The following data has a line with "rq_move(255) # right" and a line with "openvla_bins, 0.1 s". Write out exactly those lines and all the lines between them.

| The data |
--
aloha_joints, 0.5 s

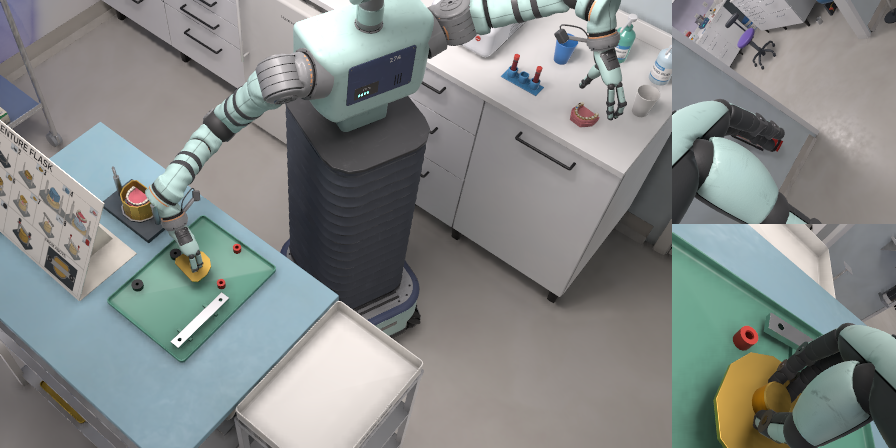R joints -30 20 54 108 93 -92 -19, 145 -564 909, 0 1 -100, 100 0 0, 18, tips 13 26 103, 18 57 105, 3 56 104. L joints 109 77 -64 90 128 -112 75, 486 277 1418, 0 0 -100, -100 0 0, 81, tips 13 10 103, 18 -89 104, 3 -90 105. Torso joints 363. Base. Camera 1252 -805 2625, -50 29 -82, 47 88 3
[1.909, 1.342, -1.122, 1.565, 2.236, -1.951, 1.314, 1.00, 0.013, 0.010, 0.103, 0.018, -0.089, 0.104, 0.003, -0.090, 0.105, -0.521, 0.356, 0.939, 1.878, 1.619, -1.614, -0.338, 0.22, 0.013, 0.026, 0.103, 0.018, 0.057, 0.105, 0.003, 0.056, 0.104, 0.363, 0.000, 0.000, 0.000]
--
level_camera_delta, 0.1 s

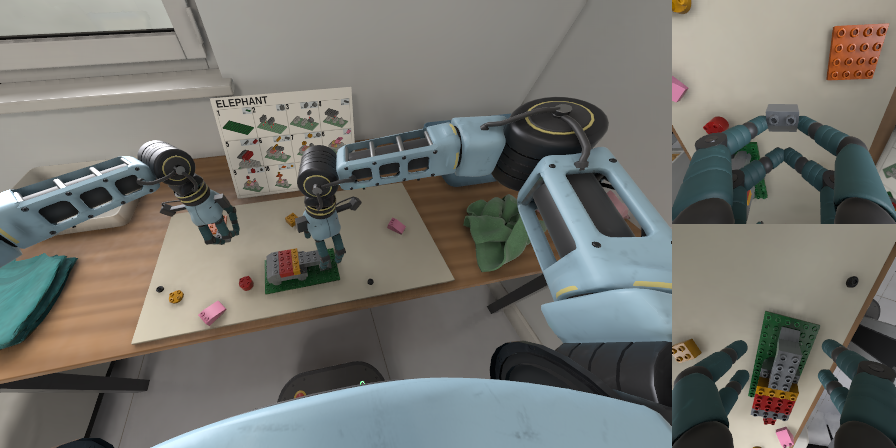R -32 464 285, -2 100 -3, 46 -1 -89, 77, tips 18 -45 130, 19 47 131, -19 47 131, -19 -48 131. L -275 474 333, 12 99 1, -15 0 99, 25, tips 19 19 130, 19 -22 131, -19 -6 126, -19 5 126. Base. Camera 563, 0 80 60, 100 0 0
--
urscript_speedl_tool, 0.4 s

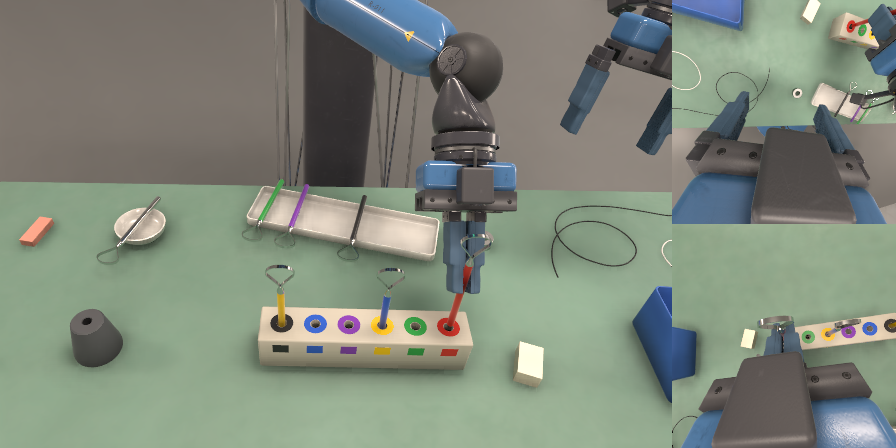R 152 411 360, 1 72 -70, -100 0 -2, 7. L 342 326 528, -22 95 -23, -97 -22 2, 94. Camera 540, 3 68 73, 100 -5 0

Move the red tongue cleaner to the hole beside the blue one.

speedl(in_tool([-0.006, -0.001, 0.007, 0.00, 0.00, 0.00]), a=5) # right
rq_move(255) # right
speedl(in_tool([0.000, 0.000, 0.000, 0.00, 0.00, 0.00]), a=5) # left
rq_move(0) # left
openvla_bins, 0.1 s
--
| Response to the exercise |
rq_move(255) # right
speedl(in_tool([0.000, 0.000, 0.000, 0.00, 0.00, 0.00]), a=5) # left
rq_move(0) # left
openvla_bins, 0.1 s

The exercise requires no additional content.